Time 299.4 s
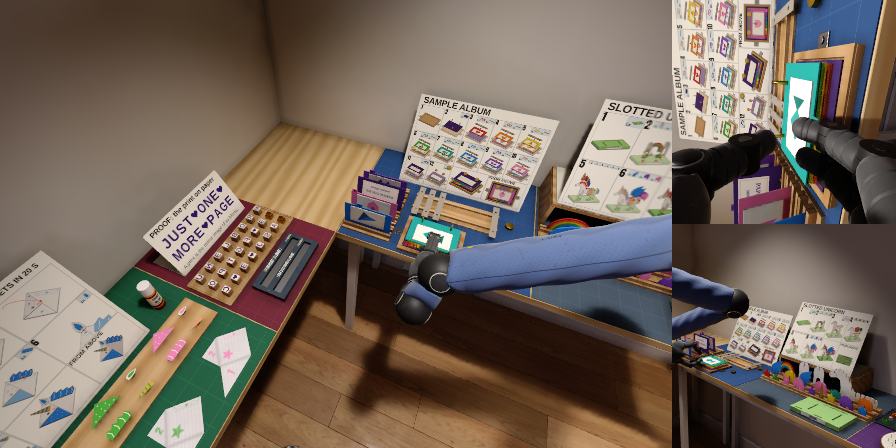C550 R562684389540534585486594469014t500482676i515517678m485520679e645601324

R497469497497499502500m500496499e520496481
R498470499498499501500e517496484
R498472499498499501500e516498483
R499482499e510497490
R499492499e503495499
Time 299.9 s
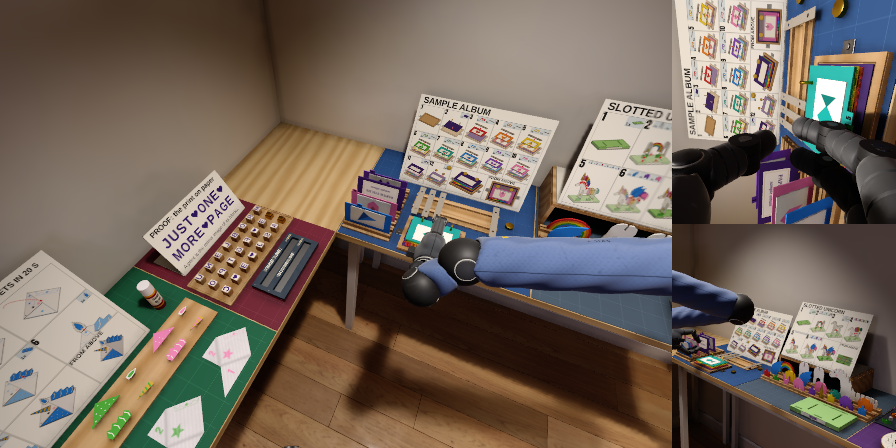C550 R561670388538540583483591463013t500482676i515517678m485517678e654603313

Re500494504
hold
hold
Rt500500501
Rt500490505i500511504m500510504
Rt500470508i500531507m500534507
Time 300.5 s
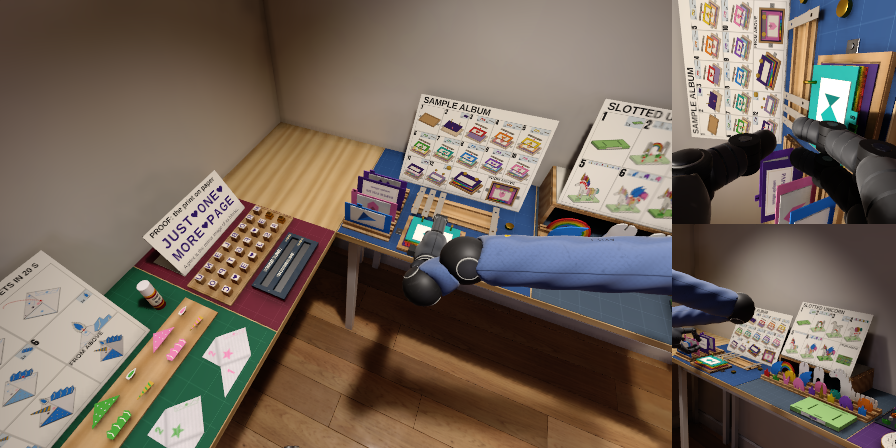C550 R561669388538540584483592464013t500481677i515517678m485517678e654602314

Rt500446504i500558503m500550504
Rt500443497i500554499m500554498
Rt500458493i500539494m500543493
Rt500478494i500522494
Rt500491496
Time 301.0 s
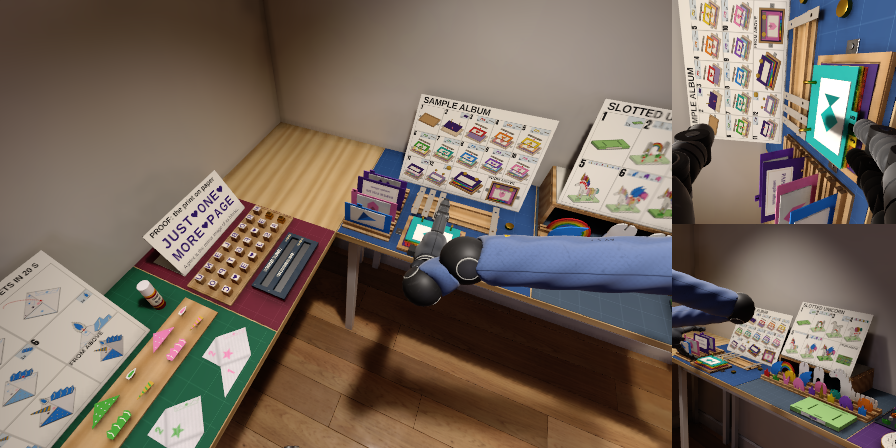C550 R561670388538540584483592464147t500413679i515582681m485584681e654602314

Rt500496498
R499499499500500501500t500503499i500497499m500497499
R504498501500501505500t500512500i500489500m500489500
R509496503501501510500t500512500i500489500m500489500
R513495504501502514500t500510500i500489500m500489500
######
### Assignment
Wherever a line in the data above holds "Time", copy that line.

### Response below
Time 299.4 s
Time 299.9 s
Time 300.5 s
Time 301.0 s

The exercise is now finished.